Complementary study material:
J.W. Goodman: Introduction to fourier optics, McGrawHill, 1996
K. Iizuka: Engineering Optics, Springer Verlag, 1987
S.Sinzinger and J. Jahns: Micro-optics, Wiley-VCH, 2003
N. Borrelli; Micro-optics technology: fabrication and applications of lens arrays and devices, M. Dekker, 1999
D. Goldstein: Polarized light, M. Dekker, 2003
Goals
This course contributes to the general competences of the Master in Engineering: Photonics.
In photonics more and more microscopic components are being used, therefore understanding their properties is essential for understanding photonic applications and designing your own components.
Objectives:
Students need to see that light propagation can best be described in Fourier space, creating "modern" techniques of light manipulation such as: optical filtering, pattern recognition, diffractive / holographic optical components.
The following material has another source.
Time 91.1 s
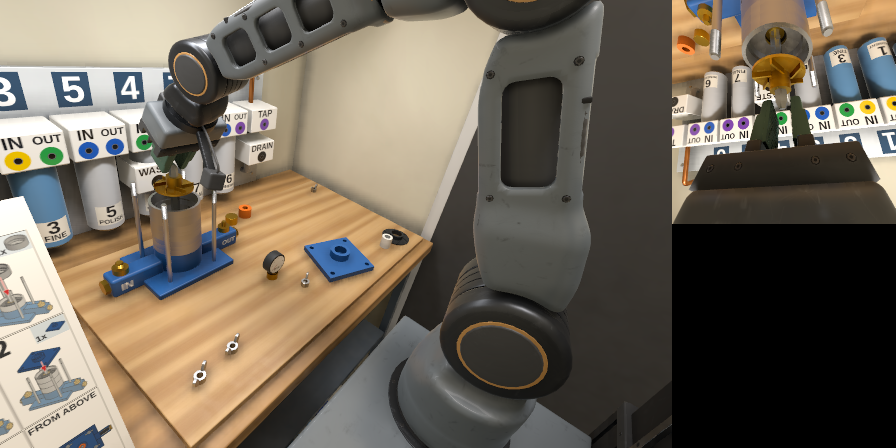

They must also be able to apply those techniques themselves. Students should also get an insight into different fabrication and characterization techniques for refractive and diffractive micro-optical components. Finally, students should be able to use these components in the design of different micro-photonic systems; Therefore there are examples discussed in the course.
This course contributes to the following competences:
Master and apply advanced knowledge in the own field of engineering in case of complex problems.
Apply Computer Aided Engineering (CAE) tools and sophisticated calculation and communication instruments in a creative and target-oriented way.
Specify, design and test complex photonic components and systems.
Understand and apply the properties of the most important optical materials.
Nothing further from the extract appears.